I want to save about 50TB/day's data from logstash and search them with elasticsearch. Is there any good solution for it?
According to offical introductions, I only can think out the below three ways, but I cannot make sure wethere there are correct, because of the large data. Could anyone help me please? Thanks a lot.
1)Logstash outputs data into elasticsearch.
2)Elasticsearch uses snapshot to keep a backup in hadoop(hdfs), and can restore it.
1)Logstash outputs data into hadoop(hdfs).
2)Mount hdfs as a local fs with NFS.
3)Elasticsearch the local hdfs.
1)Logstash output data into hadoop(hdfs).

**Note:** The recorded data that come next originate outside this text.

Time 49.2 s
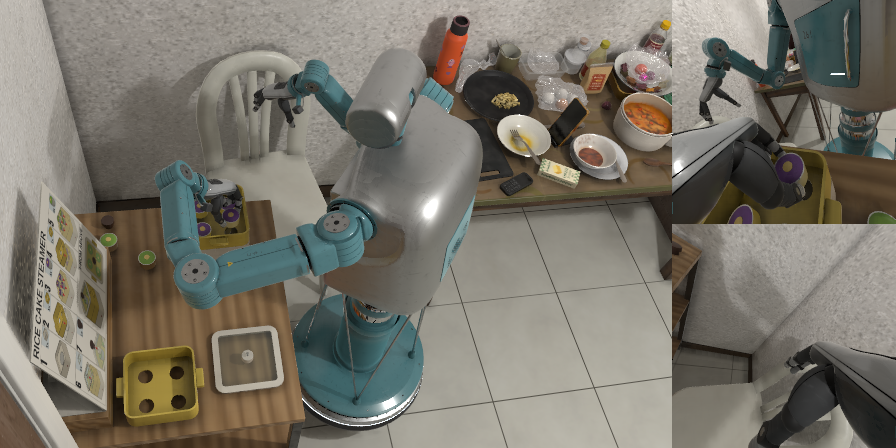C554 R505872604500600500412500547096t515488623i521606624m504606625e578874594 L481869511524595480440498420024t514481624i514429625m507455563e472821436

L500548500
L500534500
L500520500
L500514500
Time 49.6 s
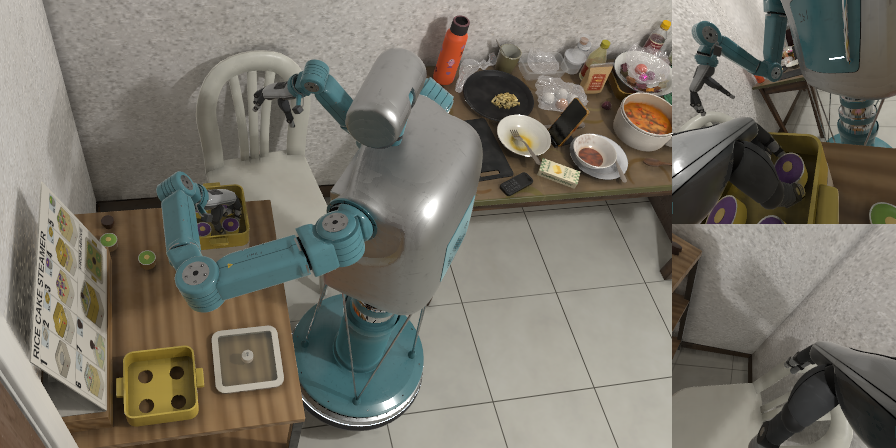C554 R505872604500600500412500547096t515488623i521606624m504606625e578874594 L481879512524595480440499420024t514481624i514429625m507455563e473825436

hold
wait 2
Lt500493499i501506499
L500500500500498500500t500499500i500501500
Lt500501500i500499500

2)Create a table and and external table which is STORED BY 'org.elasticsearch.hadoop.hive.ESStorageHandler' in Hive.
3)Load data into table.
4)Elasticsearch can index the data.
By reading Costin's answers for other questions, it seemed that the solution#2 should be no good because of the performance and so on....
Could anyone help me please? Thanks a lot!

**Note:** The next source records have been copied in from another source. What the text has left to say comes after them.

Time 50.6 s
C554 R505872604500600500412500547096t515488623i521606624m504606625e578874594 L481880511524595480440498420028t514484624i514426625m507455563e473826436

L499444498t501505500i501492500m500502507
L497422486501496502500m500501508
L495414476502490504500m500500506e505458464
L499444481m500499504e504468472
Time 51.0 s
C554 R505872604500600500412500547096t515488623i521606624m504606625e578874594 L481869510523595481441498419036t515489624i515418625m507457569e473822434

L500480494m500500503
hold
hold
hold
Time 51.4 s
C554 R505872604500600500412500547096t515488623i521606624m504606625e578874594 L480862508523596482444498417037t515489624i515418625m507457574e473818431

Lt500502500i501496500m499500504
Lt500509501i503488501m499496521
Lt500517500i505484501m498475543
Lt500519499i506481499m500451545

Why do you want to use Hadoop? It might sound like a weird question but do consider it?
ES-Hadoop is useful when the data is in Hadoop and you try to get it into ES. Or you have a computational grid like Spark where you crunch numbers and need to tap into the data in ES.
By using logstash, it looks like you already have the means to move data from your source to Elasticsearch. So why go through Hadoop?
Note that involving a different system means allocating the necessary resources. Your 50TB would have to sit in Hadoop (until being consumed) and in Elasticsearch. Plus the network and CPU overhead to move them across to HDFS and then to Elasticsearch.